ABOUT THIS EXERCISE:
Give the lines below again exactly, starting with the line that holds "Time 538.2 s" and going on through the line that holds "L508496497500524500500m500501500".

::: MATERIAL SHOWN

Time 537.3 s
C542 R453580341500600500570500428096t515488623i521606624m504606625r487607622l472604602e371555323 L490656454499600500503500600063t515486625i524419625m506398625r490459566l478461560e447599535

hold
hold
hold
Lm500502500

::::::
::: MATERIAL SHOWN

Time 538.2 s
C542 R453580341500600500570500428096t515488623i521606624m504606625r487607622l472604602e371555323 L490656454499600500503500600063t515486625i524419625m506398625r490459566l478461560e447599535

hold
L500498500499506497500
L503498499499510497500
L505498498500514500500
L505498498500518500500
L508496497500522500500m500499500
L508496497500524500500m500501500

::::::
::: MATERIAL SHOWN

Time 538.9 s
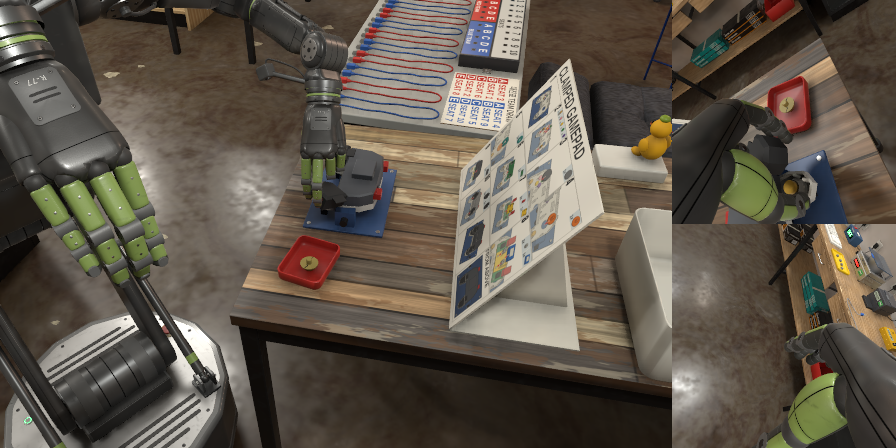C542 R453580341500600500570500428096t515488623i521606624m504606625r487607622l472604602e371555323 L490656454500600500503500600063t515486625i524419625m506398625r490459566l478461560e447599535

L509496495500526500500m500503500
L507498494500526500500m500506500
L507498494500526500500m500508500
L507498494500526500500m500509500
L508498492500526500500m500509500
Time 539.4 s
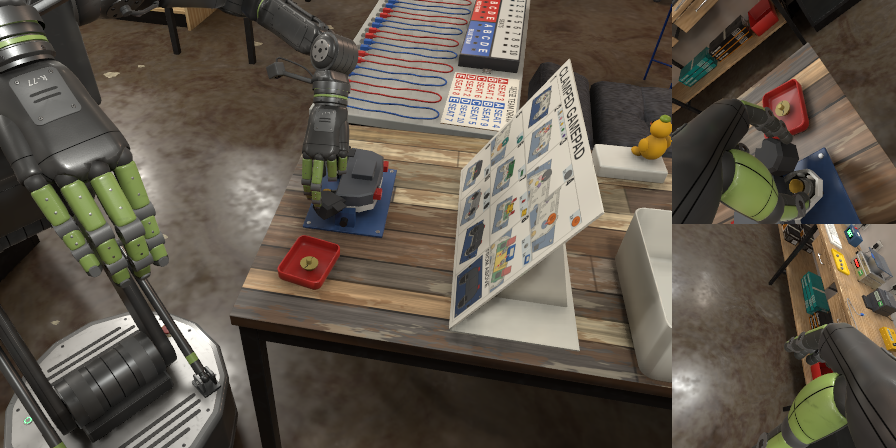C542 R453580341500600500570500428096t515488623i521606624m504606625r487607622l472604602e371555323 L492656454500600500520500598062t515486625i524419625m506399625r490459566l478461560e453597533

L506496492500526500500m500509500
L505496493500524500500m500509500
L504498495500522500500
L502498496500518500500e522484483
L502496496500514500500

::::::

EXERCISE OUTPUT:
Time 538.2 s
C542 R453580341500600500570500428096t515488623i521606624m504606625r487607622l472604602e371555323 L490656454499600500503500600063t515486625i524419625m506398625r490459566l478461560e447599535

hold
L500498500499506497500
L503498499499510497500
L505498498500514500500
L505498498500518500500
L508496497500522500500m500499500
L508496497500524500500m500501500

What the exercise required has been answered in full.